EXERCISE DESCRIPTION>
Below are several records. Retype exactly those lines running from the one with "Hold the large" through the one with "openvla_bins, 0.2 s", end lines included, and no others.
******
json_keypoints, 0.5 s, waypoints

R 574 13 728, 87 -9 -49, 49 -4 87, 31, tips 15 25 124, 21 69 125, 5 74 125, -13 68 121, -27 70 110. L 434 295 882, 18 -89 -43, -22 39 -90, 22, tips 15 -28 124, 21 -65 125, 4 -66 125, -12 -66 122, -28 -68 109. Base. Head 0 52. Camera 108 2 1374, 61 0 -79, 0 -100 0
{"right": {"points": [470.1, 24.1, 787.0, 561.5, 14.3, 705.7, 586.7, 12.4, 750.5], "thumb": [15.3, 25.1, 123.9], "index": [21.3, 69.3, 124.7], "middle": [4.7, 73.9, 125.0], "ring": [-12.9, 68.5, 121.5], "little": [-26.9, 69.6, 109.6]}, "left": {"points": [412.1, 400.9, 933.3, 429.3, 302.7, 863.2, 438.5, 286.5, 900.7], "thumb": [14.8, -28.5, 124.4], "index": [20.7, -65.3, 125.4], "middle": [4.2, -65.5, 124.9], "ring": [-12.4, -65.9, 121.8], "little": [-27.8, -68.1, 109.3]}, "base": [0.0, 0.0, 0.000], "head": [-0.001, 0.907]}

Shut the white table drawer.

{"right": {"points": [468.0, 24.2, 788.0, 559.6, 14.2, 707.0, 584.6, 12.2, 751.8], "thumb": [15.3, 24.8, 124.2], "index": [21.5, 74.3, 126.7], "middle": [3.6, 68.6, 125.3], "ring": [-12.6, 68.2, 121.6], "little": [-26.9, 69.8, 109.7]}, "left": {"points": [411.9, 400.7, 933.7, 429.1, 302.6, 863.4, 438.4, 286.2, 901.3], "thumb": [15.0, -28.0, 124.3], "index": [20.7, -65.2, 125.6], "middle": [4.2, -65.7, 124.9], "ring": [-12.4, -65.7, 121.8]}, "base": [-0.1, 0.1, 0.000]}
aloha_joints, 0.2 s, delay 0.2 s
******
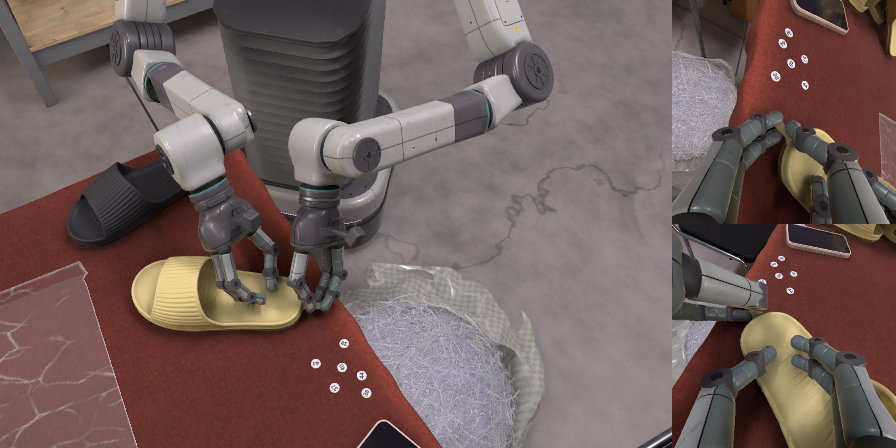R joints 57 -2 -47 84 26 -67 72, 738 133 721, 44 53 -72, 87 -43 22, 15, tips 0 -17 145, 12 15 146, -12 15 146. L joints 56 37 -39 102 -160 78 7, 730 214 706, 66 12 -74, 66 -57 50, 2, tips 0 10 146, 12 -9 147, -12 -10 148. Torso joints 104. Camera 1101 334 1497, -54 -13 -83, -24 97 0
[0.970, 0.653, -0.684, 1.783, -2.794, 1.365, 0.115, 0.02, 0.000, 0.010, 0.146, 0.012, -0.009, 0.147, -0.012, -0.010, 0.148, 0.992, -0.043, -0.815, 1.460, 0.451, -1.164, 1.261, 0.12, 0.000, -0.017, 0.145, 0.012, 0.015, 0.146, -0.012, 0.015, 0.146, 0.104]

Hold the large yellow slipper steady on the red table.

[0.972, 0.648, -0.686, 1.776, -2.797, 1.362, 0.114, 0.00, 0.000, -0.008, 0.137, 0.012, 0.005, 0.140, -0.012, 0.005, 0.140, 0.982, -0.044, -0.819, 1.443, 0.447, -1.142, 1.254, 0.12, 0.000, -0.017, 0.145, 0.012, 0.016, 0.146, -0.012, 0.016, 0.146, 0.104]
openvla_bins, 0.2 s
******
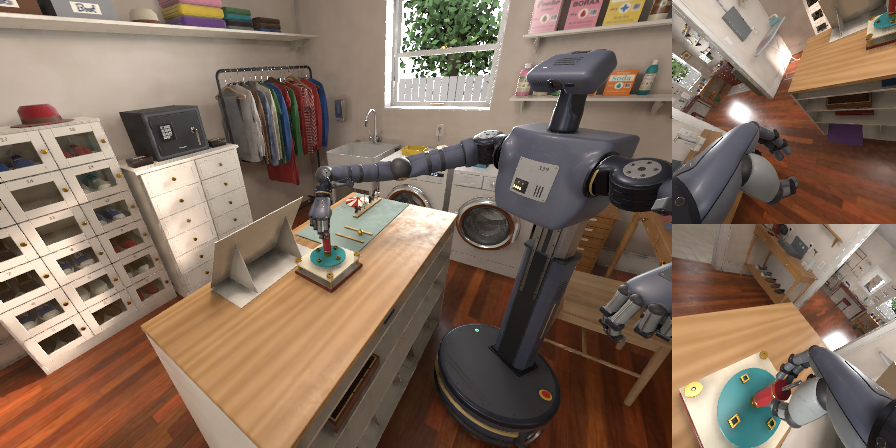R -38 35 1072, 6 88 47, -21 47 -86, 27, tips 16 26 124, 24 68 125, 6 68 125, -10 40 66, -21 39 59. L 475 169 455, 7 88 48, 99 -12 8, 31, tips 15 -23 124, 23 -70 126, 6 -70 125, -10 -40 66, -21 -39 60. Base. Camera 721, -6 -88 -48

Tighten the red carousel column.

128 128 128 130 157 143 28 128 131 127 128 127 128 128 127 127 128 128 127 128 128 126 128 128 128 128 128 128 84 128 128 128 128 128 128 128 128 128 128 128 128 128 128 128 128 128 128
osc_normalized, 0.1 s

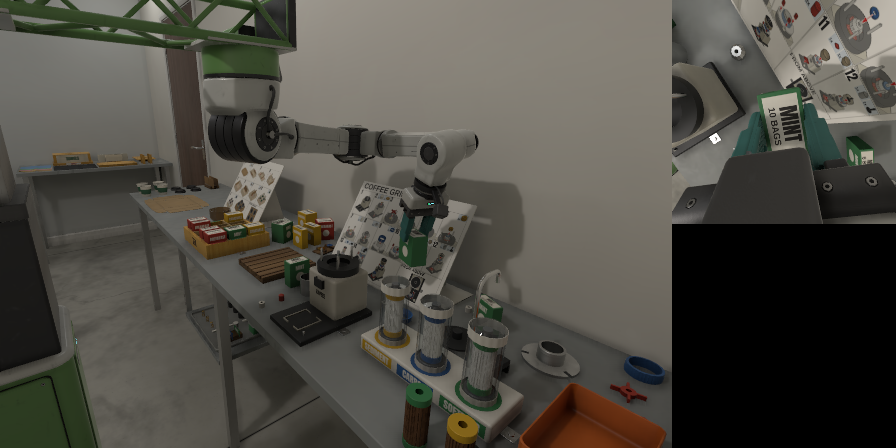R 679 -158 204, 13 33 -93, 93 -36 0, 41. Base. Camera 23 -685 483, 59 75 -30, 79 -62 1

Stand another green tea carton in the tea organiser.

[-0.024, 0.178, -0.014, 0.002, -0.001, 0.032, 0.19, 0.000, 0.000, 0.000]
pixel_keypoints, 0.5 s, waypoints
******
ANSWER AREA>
Hold the large yellow slipper steady on the red table.

[0.972, 0.648, -0.686, 1.776, -2.797, 1.362, 0.114, 0.00, 0.000, -0.008, 0.137, 0.012, 0.005, 0.140, -0.012, 0.005, 0.140, 0.982, -0.044, -0.819, 1.443, 0.447, -1.142, 1.254, 0.12, 0.000, -0.017, 0.145, 0.012, 0.016, 0.146, -0.012, 0.016, 0.146, 0.104]
openvla_bins, 0.2 s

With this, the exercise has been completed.